I’ve made an excel file that some may find helpful for understanding the concept of “gradient descent in error” using the delta rule.
Consider the following very simple 3-unit model:
Two input units (u1 and u2) connect directly to one output unit (o1), via two weights (w1 and w2). Because there are only 2 weights, it is possible to plot, for any given configuration of weights, any particular set of training patterns, and any activation function, the total squared error at the output. Such a plot provides a graphical representation of the concept of “gradient descent in error.”
To see this, download this Excel file: ThreeUnitDeltaWtPlots. (There are macros in it to implement the sigmoid and threshold functions. Windows may not let you use these macros depending on your security settings). On the first worksheet, you see:
- Four training patterns (A, B, C and D) in the top-left yellow box.
- A range of possible values for Weight 1 and Weight 2 (top middle yellow box).
- An activation function (linear, thresholded, sigmoid) in the top-right yellow box.
- A big table showing, for each pair of weights, the output activation generated for all 4 patterns (A, B, C and D), and the total squared error, for each of the 3 activation functions.
- A plot of the total squared error for each configuration of weights, for a given activation function (indicated by the “l”, “t”, or “s” in cell X1 in the sheet).
You can see that, given some starting configuration of weights, there is typically some way of changing the weights that will reduce the total error. The learning rule makes this weight adjustment–it alters the configuration of weights so as to move “down” the error gradient depicted in the graph.
You can explore how this gradient changes with different training patterns (just change the values in the top-left yellow area), the range of weights plotted (change the values in the fields labelled “Weight 1 range” and “Weight 2 range”), or the activation function used by the output unit (change the letter in cell X1).
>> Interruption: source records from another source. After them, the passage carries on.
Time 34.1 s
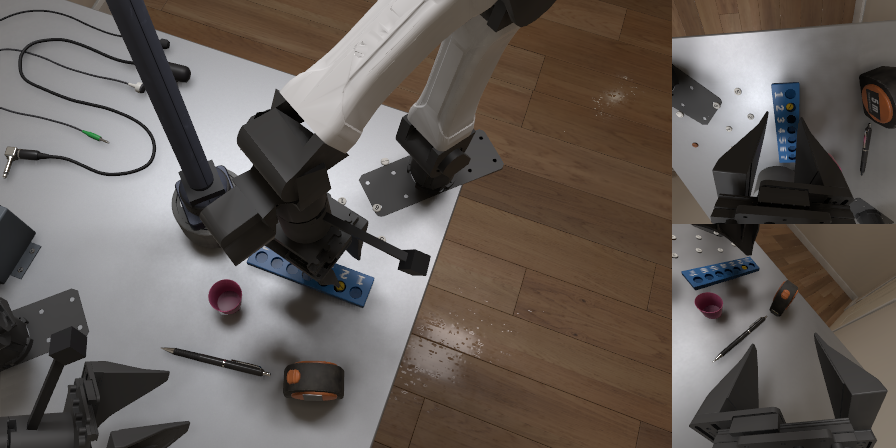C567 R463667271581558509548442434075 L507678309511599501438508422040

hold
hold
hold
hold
If, for instance, you change the activation function to “threshold,” the error landscape becomes much more blocky, since any given set of weights generates either a 1 or a 0 activation on the output unit (which means the squared error summed across the 4 patterns can only take on the values 0, 1, 2, 3 or 4)
What about the other worksheets? These show, for each configuration of starting weights, activation function, and training set, how the weights and total error change, using the delta rule, as the network steps successively through patterns A, B, C and D. So, the first matrix labelled A on the “LnWtChange” sheet shows the values for W1 and W2 after the network has been trained once with pattern A, given the learning rate indicated in cell I1, as well as the total error generated by all 4 patterns with this weight configuration. The next matrix, labelled B, shows the next set of weights and total error generated by the delta rule when pattern B is subsequently presented; then comes C, D, A, B, and so on. The same changes are also shown for Threshold and Sigmoidal activation functions in the sheets with corresponding labels.
Finally, the sheets with “ErrPlots” extensions show the total error across all patterns after each pattern presentation. Ideally, this should go consistently down, but you will see that it varies depending on the learning rate and the particular training corpus. (All of these values will automatically change if you change any of the yellow boxes in the first worksheet). You can play around with changes to the various patterns or to the learning rate, and see how these affects the reduction of error in the different activation functions.
It is also interesting to look at how the weights change from pattern presentation to pattern presentation. You can do this easily by generating a scatter plot of the all the pairs of weights at different points during training. For instance, here is the set of starting weights (generated by scatter-plotting A10:B59 on the LinWtChange sheet).
It just shows that the different starting weights are evenly spread around the space. In contrast, here are the final set of weights generated by the delta rule after training with the default corpus using a linear activation function (generated by plotting DY10:DZ59 on the same worksheet).
The final configuration of weights always lands somewhere on a straight line in the weight space! So, you can think of learning as moving the weights from whereever they begin to a point on a straight line in weight space. The exact slope and intercept of this line depends on the training set.